Jim Alkove is the Chief Trust Officer at Salesforce, where he’s responsible for enterprise-wide information security and compliance. It’s a familiar headline: Your supply chain may be your biggest cybersecurity risk. And for good reason. Between pressure to maintain business continuity and exceed profits amid inflation and global supply chain issues, organizations across industries have a lot to contend with. This focus elsewhere can lead to threat actors slipping under the radar more easily while also making a big splash.
For instance, beyond the potential exposure of credit card data, we’ve seen a rise in ransomware and nation-state threat activity in an attempt to further disrupt stressed infrastructures. While these challenges are broad, if we approach cybersecurity as a collective whole, rather than as individual organizations, they are not insurmountable.
With that in mind, here are three ways to enhance security throughout your entire ecosystem to help prevent potential cyber-attacks that impact your supply chain.
Start with a minimum security baseline for all third-party vendors.
There are countless reasons why organizations leverage third-party vendors, including cloud providers, integrated shipping services and outsourced customer service. And over the course of the last two years, as companies scrambled to get online quickly, the use of third-party vendors became even more integral to staying in business.
One downside of this increasingly complex third-party landscape, however, is a corresponding increase in cybersecurity risk exposure. A 2021 study found “44% of organizations have had a breach within the last 12 months, with 74% saying it was the result of giving too much privileged access to third parties.” In the past, businesses have been left to their own devices designing and implementing security baselines for vendors. This not only creates headaches for vendors who have to comply with potentially thousands of requirements but also increases errors and potential attacks.
To help solve this challenge, industry leaders such as Salesforce, Google, Okta and Slack teamed up to design the Minimum Viable Secure Product, or MVSP, a vendor-neutral checklist that provides a simple, practical way to establish minimum acceptable security baselines. Even if you only leverage MVSP as a starting point, the hope is that it can enable efficiencies, decrease overhead, enhance trust and raise the bar for security standards across the industry.

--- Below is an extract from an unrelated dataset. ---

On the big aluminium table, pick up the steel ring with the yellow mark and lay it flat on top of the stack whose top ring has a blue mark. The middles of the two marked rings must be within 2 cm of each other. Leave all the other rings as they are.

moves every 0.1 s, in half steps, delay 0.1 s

Prioritize customer trust.
Trust is a long game. Even with a minimum baseline, it’s still contingent on every organization to develop a robust cybersecurity strategy specific to their company, industry, market and more — one that nails the basics while investing in security innovation to stay ahead of bad actors who are getting more sophisticated every day.
According to the 2020 Verizon Data Breach Investigations Report, 37% of credential theft breaches used stolen or weak credentials, making it clear (if it wasn’t already) that passwords alone are no longer enough to secure customer data. But there are ways to up your security posture against credential attacks, including patching vulnerabilities on a regular basis and ensuring any third-party software is up to date. Enforcing multifactor authentication is also one of the best ways to provide sufficient safeguards against unauthorized account access, both for employees and customers.

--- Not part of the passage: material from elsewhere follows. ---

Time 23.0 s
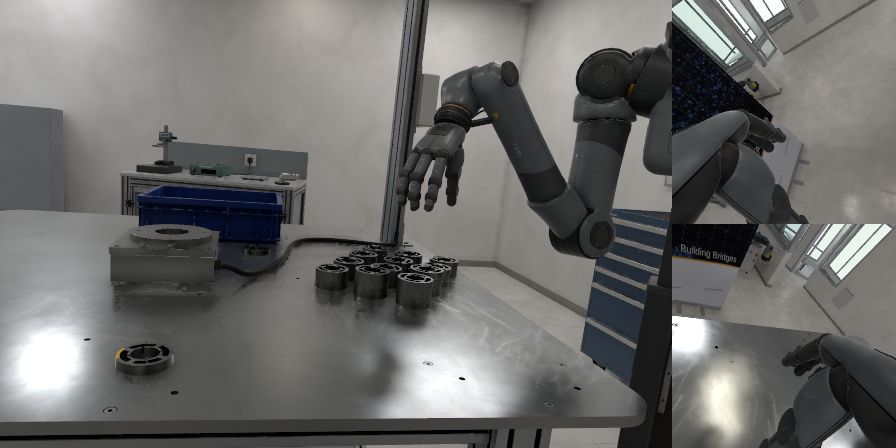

Remember, it’s important to not only focus on what’s legally required from a disclosure perspective but what’s required from a trust perspective. Every company should look at their security strategy with the lens of “what do our customers expect” and work to achieve, if not exceed, that.
Be prepared and stay vigilant.
Cyber attacks are still a matter of “when,” not “if,” and it’s important to make sure your entire team — including third-party vendors — is on alert and knows what to look for. In preparation, a strong security awareness program can make a critical difference in maintaining trust with your team and your customers.

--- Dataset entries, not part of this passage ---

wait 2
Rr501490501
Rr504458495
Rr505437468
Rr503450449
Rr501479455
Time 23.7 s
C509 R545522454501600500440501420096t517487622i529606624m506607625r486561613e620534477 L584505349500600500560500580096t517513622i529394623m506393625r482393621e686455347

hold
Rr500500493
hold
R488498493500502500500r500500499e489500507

You might also consider increased fraud protection measures, running proactive checks of all your systems for potential loopholes and reviewing account privileges regularly. In addition, prepare your customer service team to be on the lookout for anything suspicious and come up with a plan for “just in case” you need to run any security updates that could affect your availability.
Cybersecurity is a team sport. That means working holistically with your team and your vendors to ensure you’re protecting customer privacy and data. While there will always be some degree of risk for every business, making a proactive investment in your supply chain security posture can help turn the odds in your favor.